- Directed by: Chandra Mohan
- Screenplay by: Chandra Mohan
- Story by: Chandra Mohan
- Produced by: B. V. S. N. Prasad Bhogavalli Bapineedu
- Starring: Sharwanand Lavanya Tripathi Aksha Pardasany
- Cinematography: Karthik Gattamneni
- Edited by: Kotagiri Venkateswara Rao
- Music by: Radhan
- Production company: Sri Venkateswara Cine Chitra
- Release date: 12 May 2017;
- Running time: 126 minutes
- Country: India
- Language: Telugu
- Box office: ₹27 crore

= Radha (2017 film) =

2017 film

Radha is a 2017 Indian Telugu-language action comedy film written and directed by Chandra Mohan, making his debut. The film which tells the story of Lord Krishna in modern times, is produced by Bhogavalli Bapineedu under Sri Venkateswara Cine Chitra. The film features Sharwanand and Lavanya Tripathi in lead roles along with Aksha Pardasany in an extended cameo role. Ravi Kishan, Ashish Vidyarthi, and Kota Srinivasa Rao play supporting roles. The score and soundtrack is composed by Radhan and cinematography is by Karthik Ghattamneni. The film released on 12 May 2017.
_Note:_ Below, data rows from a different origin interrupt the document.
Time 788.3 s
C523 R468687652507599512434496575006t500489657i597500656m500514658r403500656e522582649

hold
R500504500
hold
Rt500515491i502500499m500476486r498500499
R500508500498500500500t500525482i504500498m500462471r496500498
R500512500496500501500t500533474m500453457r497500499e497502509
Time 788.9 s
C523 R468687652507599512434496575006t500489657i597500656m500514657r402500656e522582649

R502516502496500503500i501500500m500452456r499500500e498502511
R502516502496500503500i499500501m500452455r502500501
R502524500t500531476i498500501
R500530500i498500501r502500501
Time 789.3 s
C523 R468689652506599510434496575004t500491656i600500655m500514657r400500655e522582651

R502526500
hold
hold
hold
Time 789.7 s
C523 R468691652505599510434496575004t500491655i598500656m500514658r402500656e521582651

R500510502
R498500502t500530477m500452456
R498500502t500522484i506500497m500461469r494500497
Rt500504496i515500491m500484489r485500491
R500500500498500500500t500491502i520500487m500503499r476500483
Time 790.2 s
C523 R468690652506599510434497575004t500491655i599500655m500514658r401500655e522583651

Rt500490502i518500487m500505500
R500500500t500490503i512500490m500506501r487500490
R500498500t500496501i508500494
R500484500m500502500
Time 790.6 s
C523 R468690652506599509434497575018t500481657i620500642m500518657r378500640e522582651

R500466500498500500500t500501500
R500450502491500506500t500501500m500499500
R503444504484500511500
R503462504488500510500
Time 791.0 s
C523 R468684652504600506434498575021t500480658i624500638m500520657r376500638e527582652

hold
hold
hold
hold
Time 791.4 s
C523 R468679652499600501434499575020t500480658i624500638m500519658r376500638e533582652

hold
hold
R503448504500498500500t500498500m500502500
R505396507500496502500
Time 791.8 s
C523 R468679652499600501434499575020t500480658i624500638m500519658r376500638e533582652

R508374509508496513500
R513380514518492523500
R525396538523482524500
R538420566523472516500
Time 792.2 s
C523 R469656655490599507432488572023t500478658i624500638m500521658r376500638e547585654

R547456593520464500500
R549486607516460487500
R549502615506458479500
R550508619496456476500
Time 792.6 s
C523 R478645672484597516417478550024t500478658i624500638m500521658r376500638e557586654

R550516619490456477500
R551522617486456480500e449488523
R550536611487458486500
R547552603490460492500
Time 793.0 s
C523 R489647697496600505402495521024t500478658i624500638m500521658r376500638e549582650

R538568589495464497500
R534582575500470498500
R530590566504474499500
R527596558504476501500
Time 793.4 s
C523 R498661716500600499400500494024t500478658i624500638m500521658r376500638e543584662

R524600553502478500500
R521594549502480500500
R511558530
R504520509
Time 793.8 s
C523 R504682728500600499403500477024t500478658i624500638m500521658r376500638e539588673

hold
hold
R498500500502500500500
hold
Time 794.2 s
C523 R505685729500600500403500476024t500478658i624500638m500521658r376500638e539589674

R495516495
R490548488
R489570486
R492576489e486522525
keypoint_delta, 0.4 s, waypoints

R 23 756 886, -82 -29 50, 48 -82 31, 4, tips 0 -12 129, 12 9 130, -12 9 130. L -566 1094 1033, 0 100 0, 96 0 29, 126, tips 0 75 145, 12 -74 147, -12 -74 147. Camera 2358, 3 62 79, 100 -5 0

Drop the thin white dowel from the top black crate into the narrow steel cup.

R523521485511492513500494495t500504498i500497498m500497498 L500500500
The film was a commercial success.

==Plot==
Radha Krishna (Sharwanand) grows up admiring Lord Krishna. He does not miss any chance to know about Krishna and his stories of protecting Dharma. An incident makes him believe that he can help people in need by becoming a police officer just like Krishna did. After completing his studies, he helps the police bust a gang and gets a police job with special permission. Radha Krishna completes his training in Hyderabad and gets posted to a small village with a 0% crime rate in Warangal district. He feels unhappy in the beginning that he had not gotten any adventurous work that he had always dreamt of, but he later sees a girl named Radha (Lavanya Tripathi) and tries to win her heart.

Meanwhile, the home minister (Ashish Vidyarthi) of the state wants to become a chief minister and tries to influence the party observer and current chief minister (Kota Srinivasa Rao). However, the party observer declares his aide MLA Sujatha (Ravi Kishan) as a candidate for the post of Chief Minister, a very honest leader. On the other end, Radha Krishna gets transferred to the old city, Hyderabad. Suddenly, bomb blasts occur in Sujatha's election campaign. In the bomb blast, Radha Krishna loses his colleagues and promises to take revenge on the responsibility for the bomb blasts. It is then revealed that those bomb blasts were planned by Sujatha himself to gain sympathy from the people as an aspirant for the Chief Minister position.

Meanwhile, due to Radha Krishna's unpredictable actions, Sujatha gets suspicious on Radha and promotes him to his personal security. In the course of events, it is revealed by his henchmen that Radha Krishna is well-aware of Sujatha's plans and actions. Then after some comical sequences and fights, Radha Krishna reveals Sujatha's true nature in the public. Sujatha gets run over in a stampede and dies. Radha Krishna concludes with a message that the public must respect the police as it is them that protect and maintain the good in the society just like Lord Krishna did during his entire life. The film ends with Radha Krishna again getting transferred to another place.

==Cast==

- Sharwanand as SI Radha Krishna
- Lavanya Tripathi as Radha
- Aksha Pardasany as Rukmini "Rukku"
- Ravi Kishan as Minister Sujatha
- Ashish Vidyarthi as Home Minister
- Kota Srinivasa Rao as Party Observer/Chief Minister
- Tanikella Bharani as Radha Krishna's father
- Pragathi as Radha Krishna's mother
- Shakalaka Shankar as Constable Pardhu
- Ali as Dr. DNA
- Saptagiri as Giri R
- Brahmaji as Constable Rahim Bhai
- Aditi Myakal as Sound Engineer near Sujatha
- Jaya Prakash Reddy as Acharya Deva
- Gautam Raju as Police Officer
- Duvvasi Mohan as Police Officer
- Mukhtar Khan as D.G.P
- Fish Venkat as Sujatha's henchman
- Amit Tiwari as Sujatha's henchman
- Ambati Srinivas as Thief

==Soundtrack==

The music is composed by Radhan and was released on Times Music Company.

| No. | Title | Lyrics | Singer(s) | Length |
|---|---|---|---|---|
| 1. | "Rabbit Rabbit Pilla" | Sri Mani | Ramee |  |
| 2. | "Choopultho" | KK | Ranjith |  |
| 3. | "Kaakhi Chokka" | Suresh Banisetty | M. L. R. Karthikeyan, Ramee |  |
| 4. | "Oye Mera Krishnuu" | Ramajogayya Sastry | Priya Himesh, Sameera Bharadwaj, Jithin Raj |  |

==Release==
The film was dubbed and released in Tamil as Nerukkadi. It was also dubbed in Hindi as Jurmana.